The alternative to Jeb's imaginary parade of horribles is the "return" to a world that exists only in his imagination:
Or we can return to the road we once knew and which has served us well: a road where individuals acting freely and with little restraint are able to pursue fortune and prosperity as they see fit, a road where the government's role is not to shape the marketplace but to help prepare its citizens to prosper from it.Would that be a road through which the son of a millionaire can become a millionaire Senator, and have a millionaire son who becomes President, and have a millionaire grandson who despite a track record of non-achievement can also become President while his more accomplished (but still not all that impressive) brother can become a governor who obviously hopes to also become President? Because the road is a lot tougher for the rest of us, and the Horatio Alger myth remains a myth. Jeb speaks of choice between "the straight line promised by the statists" (an allusion, perhaps, to equality?) that turns out to be "a flat line" and "the jagged line of economic freedom" (where you and I have our ups and downs, while brothers like Tripper and Tumbler - the Secret Service code names Jeb and George respectively earned as they staggered through their drunken young adulthood - emerge from their wastrel youth float into adulthood, buoyed by an inherited name, family fortune and political connections... but in fairness, Jeb did let us know, up front, that we need to let people enjoy "the fruits of... good luck".
So let's pretend that a return to the era of the robber barons, the age in which the Bush family fortune was first accumulated, will be an era of equal opportunity, of a rising middle class. Let's ignore that the greatest innovations in the world's history occurred in no small part through public-private partnerships of the modern era - NASA, ARPAnet, the Manhattan Project, military technology, etc. - and pretend that we would be better off in the era of child labor, violent union-busting, rampant inequality, and corrupt government. Because it would appear that to Jeb Bush, those are the good old days. Make the pie lower.

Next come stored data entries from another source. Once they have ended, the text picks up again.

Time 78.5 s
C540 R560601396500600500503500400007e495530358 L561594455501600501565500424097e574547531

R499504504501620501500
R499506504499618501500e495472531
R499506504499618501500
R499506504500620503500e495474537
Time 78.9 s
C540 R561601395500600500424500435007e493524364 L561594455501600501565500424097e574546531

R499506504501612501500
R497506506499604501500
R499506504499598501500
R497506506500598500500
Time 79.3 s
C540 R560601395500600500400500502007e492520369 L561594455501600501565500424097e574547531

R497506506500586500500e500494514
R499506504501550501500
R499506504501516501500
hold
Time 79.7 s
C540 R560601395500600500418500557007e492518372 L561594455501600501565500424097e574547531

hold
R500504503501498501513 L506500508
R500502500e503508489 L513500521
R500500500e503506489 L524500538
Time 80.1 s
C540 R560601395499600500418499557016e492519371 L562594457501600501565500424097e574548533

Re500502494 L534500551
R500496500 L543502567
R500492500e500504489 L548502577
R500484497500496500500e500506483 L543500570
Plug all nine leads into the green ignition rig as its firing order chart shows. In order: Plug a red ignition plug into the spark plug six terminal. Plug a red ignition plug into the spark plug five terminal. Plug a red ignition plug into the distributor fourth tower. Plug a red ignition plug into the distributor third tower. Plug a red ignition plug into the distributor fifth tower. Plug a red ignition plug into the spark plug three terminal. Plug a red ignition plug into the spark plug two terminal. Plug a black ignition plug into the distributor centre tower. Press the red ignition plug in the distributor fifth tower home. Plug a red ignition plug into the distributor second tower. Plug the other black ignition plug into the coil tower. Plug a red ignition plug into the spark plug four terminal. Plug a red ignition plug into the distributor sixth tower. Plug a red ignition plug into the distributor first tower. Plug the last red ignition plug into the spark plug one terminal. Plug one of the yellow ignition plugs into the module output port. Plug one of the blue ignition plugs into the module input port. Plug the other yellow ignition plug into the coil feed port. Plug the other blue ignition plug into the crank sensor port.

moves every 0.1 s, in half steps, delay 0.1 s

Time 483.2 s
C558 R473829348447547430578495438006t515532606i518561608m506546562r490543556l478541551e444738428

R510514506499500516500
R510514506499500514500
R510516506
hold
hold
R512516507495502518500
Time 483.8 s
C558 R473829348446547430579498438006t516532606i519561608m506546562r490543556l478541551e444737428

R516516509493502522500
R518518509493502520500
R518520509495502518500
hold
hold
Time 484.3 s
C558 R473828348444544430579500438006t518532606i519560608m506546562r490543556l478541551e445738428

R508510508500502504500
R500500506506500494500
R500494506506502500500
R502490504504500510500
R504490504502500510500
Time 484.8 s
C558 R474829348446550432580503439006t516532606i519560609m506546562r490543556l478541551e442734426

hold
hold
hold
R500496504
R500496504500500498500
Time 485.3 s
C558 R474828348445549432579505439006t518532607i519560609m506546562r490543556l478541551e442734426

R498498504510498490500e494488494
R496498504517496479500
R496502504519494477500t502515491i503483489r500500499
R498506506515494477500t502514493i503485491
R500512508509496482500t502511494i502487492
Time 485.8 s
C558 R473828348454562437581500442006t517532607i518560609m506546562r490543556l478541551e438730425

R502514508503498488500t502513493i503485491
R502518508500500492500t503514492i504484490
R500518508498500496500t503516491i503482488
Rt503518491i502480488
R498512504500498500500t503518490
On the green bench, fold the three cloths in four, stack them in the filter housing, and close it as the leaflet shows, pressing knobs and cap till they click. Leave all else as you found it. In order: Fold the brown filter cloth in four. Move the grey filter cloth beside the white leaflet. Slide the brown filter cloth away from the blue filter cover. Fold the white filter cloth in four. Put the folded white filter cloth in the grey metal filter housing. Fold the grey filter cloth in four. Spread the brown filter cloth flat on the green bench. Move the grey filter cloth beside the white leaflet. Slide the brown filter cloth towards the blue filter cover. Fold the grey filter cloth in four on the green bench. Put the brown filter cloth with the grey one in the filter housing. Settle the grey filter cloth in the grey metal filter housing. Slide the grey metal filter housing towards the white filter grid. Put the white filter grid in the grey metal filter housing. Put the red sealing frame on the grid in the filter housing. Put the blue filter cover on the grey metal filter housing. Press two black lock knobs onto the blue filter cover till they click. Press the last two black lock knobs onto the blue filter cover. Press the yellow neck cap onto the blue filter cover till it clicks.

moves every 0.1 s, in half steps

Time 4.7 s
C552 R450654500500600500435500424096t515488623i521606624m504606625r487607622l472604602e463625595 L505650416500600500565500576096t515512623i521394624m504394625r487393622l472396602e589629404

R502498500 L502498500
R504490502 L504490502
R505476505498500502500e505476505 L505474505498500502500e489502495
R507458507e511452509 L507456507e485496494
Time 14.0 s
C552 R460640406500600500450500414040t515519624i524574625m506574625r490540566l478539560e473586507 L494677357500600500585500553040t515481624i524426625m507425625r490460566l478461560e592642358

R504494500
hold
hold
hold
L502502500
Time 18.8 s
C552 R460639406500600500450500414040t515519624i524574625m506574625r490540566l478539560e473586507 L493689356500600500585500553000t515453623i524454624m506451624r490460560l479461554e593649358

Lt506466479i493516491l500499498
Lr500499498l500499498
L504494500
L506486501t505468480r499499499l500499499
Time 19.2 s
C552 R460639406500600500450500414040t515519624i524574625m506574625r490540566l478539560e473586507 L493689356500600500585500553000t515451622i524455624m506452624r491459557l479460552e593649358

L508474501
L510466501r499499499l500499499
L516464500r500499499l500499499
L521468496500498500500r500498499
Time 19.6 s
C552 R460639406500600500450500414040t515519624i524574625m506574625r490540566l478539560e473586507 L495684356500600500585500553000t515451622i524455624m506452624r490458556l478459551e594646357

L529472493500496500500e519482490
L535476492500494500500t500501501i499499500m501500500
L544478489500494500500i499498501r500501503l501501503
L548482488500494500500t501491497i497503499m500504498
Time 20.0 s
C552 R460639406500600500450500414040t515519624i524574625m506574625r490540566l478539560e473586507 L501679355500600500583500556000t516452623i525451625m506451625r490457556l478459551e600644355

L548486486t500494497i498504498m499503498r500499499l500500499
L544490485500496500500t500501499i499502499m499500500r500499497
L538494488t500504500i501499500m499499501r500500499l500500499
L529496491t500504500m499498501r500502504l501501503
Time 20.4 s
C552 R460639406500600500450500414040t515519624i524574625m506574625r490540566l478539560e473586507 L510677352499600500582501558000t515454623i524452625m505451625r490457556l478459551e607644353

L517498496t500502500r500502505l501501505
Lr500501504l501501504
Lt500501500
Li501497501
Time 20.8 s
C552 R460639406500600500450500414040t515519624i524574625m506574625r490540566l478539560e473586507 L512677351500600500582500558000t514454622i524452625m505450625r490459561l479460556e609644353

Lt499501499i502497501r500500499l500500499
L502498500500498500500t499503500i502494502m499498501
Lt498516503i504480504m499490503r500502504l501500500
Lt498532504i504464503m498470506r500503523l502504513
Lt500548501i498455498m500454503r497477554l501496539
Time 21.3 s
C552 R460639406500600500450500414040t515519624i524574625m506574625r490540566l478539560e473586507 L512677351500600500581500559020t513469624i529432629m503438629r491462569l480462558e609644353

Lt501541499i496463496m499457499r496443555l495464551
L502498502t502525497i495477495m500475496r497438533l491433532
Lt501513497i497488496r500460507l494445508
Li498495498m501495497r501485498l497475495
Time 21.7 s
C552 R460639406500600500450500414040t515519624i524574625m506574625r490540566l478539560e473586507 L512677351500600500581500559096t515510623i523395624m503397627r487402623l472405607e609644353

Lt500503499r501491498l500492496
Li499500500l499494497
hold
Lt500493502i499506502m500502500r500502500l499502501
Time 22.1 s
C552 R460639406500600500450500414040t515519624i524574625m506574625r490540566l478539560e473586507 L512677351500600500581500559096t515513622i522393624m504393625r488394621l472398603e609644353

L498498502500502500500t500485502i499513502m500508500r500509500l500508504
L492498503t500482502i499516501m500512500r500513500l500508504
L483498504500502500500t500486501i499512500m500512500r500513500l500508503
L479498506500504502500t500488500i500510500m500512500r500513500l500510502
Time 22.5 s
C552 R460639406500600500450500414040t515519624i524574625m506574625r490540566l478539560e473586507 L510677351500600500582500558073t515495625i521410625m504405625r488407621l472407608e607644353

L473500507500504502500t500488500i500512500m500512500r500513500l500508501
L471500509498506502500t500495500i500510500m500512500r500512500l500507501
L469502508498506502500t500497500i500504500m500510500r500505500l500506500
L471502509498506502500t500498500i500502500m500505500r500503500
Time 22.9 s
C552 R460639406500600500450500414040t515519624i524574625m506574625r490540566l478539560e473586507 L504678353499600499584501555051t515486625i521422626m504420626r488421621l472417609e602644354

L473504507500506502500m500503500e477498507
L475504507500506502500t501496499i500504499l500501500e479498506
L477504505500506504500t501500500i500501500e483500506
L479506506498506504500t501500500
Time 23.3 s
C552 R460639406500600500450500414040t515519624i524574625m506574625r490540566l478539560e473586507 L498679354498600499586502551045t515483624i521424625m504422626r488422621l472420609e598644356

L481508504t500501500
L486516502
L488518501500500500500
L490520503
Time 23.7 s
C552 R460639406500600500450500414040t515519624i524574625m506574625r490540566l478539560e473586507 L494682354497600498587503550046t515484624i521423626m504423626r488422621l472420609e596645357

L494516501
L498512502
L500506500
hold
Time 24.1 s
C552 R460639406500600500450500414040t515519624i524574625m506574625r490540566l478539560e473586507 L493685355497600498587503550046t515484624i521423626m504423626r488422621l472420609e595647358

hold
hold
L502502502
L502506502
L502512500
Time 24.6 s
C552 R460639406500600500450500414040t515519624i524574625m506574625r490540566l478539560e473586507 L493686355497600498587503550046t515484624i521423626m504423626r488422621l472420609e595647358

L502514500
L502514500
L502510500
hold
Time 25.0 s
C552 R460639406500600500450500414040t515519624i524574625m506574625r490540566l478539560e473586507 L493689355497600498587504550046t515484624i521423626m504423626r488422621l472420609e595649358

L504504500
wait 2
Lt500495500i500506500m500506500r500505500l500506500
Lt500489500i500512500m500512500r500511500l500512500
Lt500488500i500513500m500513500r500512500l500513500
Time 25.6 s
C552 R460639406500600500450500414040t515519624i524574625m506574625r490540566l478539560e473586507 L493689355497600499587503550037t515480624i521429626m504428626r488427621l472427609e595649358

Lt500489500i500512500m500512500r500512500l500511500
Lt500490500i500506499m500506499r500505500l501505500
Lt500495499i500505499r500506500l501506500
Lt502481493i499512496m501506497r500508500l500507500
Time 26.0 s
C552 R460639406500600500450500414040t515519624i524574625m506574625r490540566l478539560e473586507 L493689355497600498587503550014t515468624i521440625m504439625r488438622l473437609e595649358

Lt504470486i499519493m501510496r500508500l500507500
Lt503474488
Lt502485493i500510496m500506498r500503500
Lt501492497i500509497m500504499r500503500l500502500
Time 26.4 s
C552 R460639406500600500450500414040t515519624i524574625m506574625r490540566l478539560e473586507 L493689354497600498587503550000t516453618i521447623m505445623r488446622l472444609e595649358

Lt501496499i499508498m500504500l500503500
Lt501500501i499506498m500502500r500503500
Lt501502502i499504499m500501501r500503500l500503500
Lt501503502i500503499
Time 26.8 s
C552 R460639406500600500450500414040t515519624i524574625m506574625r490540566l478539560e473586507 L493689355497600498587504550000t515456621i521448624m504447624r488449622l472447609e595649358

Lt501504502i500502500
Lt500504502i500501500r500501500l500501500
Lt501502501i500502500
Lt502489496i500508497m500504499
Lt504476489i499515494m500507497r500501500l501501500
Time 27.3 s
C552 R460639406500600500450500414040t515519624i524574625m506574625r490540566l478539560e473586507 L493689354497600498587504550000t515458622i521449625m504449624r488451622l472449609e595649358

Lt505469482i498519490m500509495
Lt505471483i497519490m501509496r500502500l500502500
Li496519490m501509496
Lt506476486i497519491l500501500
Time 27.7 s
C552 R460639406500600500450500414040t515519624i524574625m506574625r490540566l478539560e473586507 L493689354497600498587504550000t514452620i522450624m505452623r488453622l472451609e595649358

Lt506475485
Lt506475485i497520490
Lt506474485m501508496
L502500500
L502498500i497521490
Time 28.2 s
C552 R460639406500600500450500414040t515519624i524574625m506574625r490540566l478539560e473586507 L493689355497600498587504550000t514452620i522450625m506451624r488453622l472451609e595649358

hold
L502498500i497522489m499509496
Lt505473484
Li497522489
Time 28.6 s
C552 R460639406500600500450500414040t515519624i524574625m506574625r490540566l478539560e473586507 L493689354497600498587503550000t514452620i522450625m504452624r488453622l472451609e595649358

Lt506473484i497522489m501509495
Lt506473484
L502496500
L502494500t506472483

For the diminishing number of people who still believe that a new candidate can enter the Republican primaries and save the party from Mitt, sorry, it won't be Jeb. It's far too late for that. So why emerge from the woodwork now? To attempt to position himself as relevant and, should the economy stagnate for another four years, to point back on his essay with an "I told you so". Why offer an essay that is so lightweight, weakly reasoned, devoid of examples? For the same reason - in the event that the economy turns around, by leaving the meat off of the bones he's not making any statements that his future opponents might use against him.